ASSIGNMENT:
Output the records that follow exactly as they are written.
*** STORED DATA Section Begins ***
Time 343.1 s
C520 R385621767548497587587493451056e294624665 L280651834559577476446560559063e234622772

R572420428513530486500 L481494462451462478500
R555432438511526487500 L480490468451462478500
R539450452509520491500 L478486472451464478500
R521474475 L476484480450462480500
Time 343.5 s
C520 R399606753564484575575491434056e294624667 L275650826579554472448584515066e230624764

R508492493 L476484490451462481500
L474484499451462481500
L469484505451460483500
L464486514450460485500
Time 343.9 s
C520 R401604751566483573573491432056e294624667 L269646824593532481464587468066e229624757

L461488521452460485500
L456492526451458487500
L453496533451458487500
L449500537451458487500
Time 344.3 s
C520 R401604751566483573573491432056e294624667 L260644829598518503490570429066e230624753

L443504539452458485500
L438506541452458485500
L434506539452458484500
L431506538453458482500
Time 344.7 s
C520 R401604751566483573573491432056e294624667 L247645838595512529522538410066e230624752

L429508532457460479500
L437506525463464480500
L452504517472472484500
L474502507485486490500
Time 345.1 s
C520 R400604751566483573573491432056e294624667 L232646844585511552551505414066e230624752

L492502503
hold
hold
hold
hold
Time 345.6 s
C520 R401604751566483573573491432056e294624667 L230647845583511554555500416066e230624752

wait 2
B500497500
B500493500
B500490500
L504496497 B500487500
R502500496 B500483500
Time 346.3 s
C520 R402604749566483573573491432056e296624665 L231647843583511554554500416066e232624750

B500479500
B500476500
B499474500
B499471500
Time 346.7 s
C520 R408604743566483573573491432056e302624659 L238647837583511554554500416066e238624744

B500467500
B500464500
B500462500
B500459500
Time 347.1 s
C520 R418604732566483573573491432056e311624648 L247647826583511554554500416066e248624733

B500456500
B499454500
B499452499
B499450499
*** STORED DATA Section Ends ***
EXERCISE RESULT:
Time 343.1 s
C520 R385621767548497587587493451056e294624665 L280651834559577476446560559063e234622772

R572420428513530486500 L481494462451462478500
R555432438511526487500 L480490468451462478500
R539450452509520491500 L478486472451464478500
R521474475 L476484480450462480500
Time 343.5 s
C520 R399606753564484575575491434056e294624667 L275650826579554472448584515066e230624764

R508492493 L476484490451462481500
L474484499451462481500
L469484505451460483500
L464486514450460485500
Time 343.9 s
C520 R401604751566483573573491432056e294624667 L269646824593532481464587468066e229624757

L461488521452460485500
L456492526451458487500
L453496533451458487500
L449500537451458487500
Time 344.3 s
C520 R401604751566483573573491432056e294624667 L260644829598518503490570429066e230624753

L443504539452458485500
L438506541452458485500
L434506539452458484500
L431506538453458482500
Time 344.7 s
C520 R401604751566483573573491432056e294624667 L247645838595512529522538410066e230624752

L429508532457460479500
L437506525463464480500
L452504517472472484500
L474502507485486490500
Time 345.1 s
C520 R400604751566483573573491432056e294624667 L232646844585511552551505414066e230624752

L492502503
hold
hold
hold
hold
Time 345.6 s
C520 R401604751566483573573491432056e294624667 L230647845583511554555500416066e230624752

wait 2
B500497500
B500493500
B500490500
L504496497 B500487500
R502500496 B500483500
Time 346.3 s
C520 R402604749566483573573491432056e296624665 L231647843583511554554500416066e232624750

B500479500
B500476500
B499474500
B499471500
Time 346.7 s
C520 R408604743566483573573491432056e302624659 L238647837583511554554500416066e238624744

B500467500
B500464500
B500462500
B500459500
Time 347.1 s
C520 R418604732566483573573491432056e311624648 L247647826583511554554500416066e248624733

B500456500
B499454500
B499452499
B499450499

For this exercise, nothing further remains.